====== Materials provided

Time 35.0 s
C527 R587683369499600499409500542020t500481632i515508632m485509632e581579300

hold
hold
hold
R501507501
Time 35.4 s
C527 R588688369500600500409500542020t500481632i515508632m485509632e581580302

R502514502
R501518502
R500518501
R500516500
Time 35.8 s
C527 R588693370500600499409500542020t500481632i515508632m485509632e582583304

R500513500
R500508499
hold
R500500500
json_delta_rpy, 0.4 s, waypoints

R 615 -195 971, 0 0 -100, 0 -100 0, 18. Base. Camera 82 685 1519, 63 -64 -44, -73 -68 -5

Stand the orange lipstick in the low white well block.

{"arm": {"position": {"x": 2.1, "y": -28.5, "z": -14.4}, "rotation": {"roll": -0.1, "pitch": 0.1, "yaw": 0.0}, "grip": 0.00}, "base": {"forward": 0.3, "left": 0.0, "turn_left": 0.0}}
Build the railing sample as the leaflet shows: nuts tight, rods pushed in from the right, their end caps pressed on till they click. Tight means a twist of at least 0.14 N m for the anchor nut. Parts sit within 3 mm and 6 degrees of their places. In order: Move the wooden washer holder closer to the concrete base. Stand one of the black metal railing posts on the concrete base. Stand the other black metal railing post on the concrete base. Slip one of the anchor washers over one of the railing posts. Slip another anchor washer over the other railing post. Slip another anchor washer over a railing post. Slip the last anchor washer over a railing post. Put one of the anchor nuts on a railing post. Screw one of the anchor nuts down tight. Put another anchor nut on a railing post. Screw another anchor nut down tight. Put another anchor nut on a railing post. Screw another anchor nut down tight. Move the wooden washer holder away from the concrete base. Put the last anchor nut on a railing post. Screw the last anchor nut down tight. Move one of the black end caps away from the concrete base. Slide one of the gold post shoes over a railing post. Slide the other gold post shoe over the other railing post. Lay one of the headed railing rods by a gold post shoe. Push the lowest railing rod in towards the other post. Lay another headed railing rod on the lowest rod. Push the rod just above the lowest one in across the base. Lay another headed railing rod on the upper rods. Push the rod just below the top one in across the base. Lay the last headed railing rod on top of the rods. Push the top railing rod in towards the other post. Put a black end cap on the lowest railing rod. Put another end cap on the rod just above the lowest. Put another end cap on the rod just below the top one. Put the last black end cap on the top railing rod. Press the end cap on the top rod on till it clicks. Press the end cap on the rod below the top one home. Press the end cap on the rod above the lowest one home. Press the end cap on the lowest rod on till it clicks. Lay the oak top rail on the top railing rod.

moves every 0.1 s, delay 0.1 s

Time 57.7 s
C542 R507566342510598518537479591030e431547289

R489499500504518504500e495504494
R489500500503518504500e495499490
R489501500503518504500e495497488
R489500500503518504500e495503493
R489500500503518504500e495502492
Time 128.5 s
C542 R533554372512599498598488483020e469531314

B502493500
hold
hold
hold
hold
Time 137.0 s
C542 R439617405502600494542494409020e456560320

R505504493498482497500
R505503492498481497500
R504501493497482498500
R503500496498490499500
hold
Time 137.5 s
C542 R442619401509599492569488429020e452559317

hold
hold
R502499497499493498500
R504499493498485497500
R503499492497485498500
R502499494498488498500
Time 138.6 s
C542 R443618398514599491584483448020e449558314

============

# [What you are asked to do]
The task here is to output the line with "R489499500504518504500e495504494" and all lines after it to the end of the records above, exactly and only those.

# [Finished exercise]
R489499500504518504500e495504494
R489500500503518504500e495499490
R489501500503518504500e495497488
R489500500503518504500e495503493
R489500500503518504500e495502492
Time 128.5 s
C542 R533554372512599498598488483020e469531314

B502493500
hold
hold
hold
hold
Time 137.0 s
C542 R439617405502600494542494409020e456560320

R505504493498482497500
R505503492498481497500
R504501493497482498500
R503500496498490499500
hold
Time 137.5 s
C542 R442619401509599492569488429020e452559317

hold
hold
R502499497499493498500
R504499493498485497500
R503499492497485498500
R502499494498488498500
Time 138.6 s
C542 R443618398514599491584483448020e449558314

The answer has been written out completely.